While the purpose of the association is to hold, use, and sell land, and the scheme of organization closely follows that of a corporation, and corporations to buy and sell land can be chartered only by special act of the Legislature, this is not a proceeding to restrain or to put an end to the usurpation of corporate franchises. Indeed, as was said in Phillips v. Blatchford, 187 Mass. 510, “ It is too late to contend that partnerships with transferable shares are illegal in this Commonwealth.”

Is the trust void as creating a perpetuity, or imposing an illegal *503restraint upon alienation ? The right of a shareholder to convey his own shares, or interests, under the trust is in no way restricted, but it is contended that illegality is found in the circumstance that no sale of the corpus of the trust, and no termination of the trust, will necessarily occur within the period of a life or lives in being at the time of the creation of the trust and twenty-one years, and that the provision that the certificate holders shall not have partition of the land, and. can compel its sale only by a three fourths vote, works an illegal restraint upon alienation.
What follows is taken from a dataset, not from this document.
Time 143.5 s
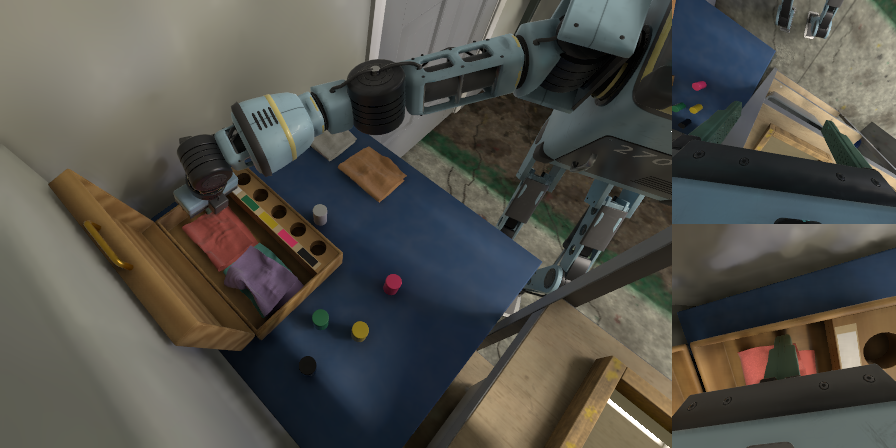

The trustees take the legal title to allow the association through its directors to manage the land and to enjoy its rents and income, and to sell the land free of trusts at the will of the association, with a further provision for the termination of the trust by vote of the association at any time after July 1,1895. Leases fpr more than five years, and sales, can be made only in accordance with an affirmative vote of three-fourths of the shares, and a like vote is necessary to terminate the trust. The substance of the situation is that the shareholders for the time being have the whole equitable estate in the corpus of the trust, and can at all times sell and transfer their equitable estates at their own pleasure; and the trustees hold the legal title in fee in trust to do with the land whatever may be required by the owners of the equitable estate, which owners have full capacity, at all times and at their own option, to require a sale of the land discharged of the trust, or the immediate termination of the trust after a period of five years and a few days, the owners of the equitable estate being a voluntary association, the beneficial interests in which are represented by shares, and the association acting by vote of the shareholders. That the directions of the association to the trustees are to be given by three fourths votes, rather than by majority votes, is immaterial, since it cannot be said that one is more improbable than the other: either is a reasonable way of declaring the will of the association, and there is no provision that a vote to sell or to end the trust must be passed within any stated period, or at all.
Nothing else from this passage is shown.